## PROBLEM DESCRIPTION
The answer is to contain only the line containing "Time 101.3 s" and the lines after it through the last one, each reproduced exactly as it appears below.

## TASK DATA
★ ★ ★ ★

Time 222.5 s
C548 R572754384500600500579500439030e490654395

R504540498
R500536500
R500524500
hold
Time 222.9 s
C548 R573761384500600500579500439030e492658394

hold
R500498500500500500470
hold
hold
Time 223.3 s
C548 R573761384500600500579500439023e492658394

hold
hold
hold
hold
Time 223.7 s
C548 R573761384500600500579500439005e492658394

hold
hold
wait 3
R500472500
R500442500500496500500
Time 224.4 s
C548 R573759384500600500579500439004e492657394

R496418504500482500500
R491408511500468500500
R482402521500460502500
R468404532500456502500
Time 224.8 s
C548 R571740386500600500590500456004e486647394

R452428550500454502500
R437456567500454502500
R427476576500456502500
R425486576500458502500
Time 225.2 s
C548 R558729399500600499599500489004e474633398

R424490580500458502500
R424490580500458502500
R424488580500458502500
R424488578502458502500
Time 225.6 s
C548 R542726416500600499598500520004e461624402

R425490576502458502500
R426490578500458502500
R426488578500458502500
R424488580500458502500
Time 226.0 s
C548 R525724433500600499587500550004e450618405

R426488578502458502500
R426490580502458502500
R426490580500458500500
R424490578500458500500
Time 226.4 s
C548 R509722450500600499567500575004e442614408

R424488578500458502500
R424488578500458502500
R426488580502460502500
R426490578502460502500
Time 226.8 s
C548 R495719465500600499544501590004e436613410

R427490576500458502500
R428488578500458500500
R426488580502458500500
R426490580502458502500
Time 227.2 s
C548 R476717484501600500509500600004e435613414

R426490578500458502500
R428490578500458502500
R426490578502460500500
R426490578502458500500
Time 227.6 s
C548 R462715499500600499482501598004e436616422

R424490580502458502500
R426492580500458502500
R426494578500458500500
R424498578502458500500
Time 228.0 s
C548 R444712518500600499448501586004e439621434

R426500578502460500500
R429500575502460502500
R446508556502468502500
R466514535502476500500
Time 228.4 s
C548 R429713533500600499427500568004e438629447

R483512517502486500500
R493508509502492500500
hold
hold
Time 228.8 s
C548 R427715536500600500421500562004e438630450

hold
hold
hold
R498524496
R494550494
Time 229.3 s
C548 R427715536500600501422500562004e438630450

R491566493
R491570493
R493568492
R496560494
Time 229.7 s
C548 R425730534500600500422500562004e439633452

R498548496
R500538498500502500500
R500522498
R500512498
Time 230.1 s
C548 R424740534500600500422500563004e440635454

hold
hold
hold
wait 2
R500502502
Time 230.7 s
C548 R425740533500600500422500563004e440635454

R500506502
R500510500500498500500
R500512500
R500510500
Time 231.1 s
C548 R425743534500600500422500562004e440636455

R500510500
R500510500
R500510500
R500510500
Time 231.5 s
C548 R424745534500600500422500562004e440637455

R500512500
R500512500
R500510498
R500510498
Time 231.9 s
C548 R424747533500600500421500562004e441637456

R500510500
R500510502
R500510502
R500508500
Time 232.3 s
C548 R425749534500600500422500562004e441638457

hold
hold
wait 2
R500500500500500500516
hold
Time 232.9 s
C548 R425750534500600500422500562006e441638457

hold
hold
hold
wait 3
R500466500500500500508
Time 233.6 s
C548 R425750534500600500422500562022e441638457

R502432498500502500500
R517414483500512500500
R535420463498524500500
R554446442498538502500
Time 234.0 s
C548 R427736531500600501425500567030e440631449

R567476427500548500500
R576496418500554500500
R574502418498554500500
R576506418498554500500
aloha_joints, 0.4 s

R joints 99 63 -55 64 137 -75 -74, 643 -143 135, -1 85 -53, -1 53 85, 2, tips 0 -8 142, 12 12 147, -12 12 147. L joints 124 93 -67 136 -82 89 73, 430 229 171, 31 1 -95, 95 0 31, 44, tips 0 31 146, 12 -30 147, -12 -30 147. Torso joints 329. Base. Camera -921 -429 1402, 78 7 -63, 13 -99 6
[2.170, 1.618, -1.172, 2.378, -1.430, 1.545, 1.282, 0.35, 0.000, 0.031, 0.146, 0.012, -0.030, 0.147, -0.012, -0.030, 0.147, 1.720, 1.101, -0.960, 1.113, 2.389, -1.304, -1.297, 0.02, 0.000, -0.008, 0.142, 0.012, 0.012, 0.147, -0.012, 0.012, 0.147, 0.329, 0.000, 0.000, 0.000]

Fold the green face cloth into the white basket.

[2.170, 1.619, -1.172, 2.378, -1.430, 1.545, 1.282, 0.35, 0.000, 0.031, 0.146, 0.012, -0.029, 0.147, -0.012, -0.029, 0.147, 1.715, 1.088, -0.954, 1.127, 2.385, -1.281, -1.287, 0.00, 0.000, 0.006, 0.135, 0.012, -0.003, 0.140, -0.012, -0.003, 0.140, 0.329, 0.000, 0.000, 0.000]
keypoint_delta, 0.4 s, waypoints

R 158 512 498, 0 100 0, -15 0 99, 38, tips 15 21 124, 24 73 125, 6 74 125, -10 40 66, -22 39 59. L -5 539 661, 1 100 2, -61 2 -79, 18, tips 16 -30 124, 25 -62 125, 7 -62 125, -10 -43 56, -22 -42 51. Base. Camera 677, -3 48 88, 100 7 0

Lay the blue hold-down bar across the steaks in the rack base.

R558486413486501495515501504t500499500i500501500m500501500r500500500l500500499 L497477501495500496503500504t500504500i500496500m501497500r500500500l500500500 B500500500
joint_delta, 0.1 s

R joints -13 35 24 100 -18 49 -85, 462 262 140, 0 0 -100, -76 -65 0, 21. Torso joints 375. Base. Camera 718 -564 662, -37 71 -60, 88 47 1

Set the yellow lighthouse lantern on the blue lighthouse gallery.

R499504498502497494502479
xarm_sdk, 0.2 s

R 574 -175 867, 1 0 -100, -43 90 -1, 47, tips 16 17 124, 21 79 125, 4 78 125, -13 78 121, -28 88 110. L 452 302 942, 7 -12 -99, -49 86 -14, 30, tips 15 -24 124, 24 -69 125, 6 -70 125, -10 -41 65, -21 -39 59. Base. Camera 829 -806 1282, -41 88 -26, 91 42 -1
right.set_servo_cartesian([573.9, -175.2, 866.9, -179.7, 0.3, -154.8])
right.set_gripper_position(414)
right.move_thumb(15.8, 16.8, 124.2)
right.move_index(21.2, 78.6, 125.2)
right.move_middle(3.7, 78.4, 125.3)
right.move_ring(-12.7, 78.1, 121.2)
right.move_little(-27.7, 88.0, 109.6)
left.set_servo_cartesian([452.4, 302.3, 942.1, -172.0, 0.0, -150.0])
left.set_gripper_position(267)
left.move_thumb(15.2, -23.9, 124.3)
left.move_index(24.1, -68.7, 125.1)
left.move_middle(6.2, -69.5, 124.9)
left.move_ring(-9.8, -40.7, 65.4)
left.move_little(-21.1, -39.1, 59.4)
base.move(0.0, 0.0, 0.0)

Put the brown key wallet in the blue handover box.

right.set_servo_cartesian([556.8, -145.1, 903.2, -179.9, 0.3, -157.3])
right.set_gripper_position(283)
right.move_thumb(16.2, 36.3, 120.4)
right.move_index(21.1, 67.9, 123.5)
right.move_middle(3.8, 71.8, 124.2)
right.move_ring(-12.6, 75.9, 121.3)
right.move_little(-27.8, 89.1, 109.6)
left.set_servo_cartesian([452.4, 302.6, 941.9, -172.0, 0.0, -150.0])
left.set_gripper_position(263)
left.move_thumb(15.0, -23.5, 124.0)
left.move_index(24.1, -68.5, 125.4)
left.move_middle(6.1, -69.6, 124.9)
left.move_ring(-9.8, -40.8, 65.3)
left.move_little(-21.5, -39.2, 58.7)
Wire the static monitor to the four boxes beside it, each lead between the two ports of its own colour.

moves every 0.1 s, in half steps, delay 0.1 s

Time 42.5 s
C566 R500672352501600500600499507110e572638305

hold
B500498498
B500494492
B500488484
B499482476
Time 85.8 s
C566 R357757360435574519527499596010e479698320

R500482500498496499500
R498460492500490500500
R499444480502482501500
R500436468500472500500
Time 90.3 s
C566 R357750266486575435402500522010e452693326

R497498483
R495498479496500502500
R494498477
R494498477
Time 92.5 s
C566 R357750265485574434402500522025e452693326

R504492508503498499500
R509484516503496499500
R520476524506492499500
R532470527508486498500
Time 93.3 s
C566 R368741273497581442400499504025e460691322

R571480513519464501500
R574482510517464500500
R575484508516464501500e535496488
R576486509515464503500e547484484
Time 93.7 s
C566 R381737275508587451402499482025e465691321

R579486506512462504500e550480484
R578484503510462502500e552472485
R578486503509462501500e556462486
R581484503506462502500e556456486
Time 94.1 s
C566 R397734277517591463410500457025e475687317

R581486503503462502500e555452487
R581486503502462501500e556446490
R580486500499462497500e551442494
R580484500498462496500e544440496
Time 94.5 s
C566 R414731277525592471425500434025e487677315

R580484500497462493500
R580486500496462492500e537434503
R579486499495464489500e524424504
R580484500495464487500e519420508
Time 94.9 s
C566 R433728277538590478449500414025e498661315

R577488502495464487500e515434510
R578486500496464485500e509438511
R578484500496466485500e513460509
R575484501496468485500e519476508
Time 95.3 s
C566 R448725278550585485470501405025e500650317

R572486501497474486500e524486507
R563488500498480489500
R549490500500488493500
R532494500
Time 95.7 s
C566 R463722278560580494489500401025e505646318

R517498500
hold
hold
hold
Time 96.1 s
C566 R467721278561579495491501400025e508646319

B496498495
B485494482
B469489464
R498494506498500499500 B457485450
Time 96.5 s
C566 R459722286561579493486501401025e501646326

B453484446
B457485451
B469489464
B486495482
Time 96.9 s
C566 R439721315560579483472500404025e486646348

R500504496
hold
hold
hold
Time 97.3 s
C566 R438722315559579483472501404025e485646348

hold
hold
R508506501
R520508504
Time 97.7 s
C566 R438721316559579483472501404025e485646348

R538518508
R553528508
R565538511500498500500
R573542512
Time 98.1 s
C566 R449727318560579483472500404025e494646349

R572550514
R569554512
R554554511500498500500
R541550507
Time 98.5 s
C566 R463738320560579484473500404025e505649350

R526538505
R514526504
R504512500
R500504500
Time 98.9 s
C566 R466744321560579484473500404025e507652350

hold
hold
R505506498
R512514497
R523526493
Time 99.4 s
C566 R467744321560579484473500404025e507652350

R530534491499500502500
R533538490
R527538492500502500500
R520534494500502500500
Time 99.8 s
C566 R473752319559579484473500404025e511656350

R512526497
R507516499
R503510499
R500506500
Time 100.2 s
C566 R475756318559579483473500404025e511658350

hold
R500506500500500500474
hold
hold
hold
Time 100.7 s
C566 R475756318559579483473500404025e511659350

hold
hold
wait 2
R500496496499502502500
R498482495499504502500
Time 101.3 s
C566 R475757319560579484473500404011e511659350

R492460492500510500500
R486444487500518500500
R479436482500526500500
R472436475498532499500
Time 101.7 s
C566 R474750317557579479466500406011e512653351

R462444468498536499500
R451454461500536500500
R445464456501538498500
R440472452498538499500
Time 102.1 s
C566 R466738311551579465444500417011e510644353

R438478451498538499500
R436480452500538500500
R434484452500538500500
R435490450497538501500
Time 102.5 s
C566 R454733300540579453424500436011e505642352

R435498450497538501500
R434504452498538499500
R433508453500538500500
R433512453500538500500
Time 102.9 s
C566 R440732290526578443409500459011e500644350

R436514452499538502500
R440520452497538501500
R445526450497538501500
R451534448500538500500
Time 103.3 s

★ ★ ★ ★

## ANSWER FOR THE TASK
Time 101.3 s
C566 R475757319560579484473500404011e511659350

R492460492500510500500
R486444487500518500500
R479436482500526500500
R472436475498532499500
Time 101.7 s
C566 R474750317557579479466500406011e512653351

R462444468498536499500
R451454461500536500500
R445464456501538498500
R440472452498538499500
Time 102.1 s
C566 R466738311551579465444500417011e510644353

R438478451498538499500
R436480452500538500500
R434484452500538500500
R435490450497538501500
Time 102.5 s
C566 R454733300540579453424500436011e505642352

R435498450497538501500
R434504452498538499500
R433508453500538500500
R433512453500538500500
Time 102.9 s
C566 R440732290526578443409500459011e500644350

R436514452499538502500
R440520452497538501500
R445526450497538501500
R451534448500538500500
Time 103.3 s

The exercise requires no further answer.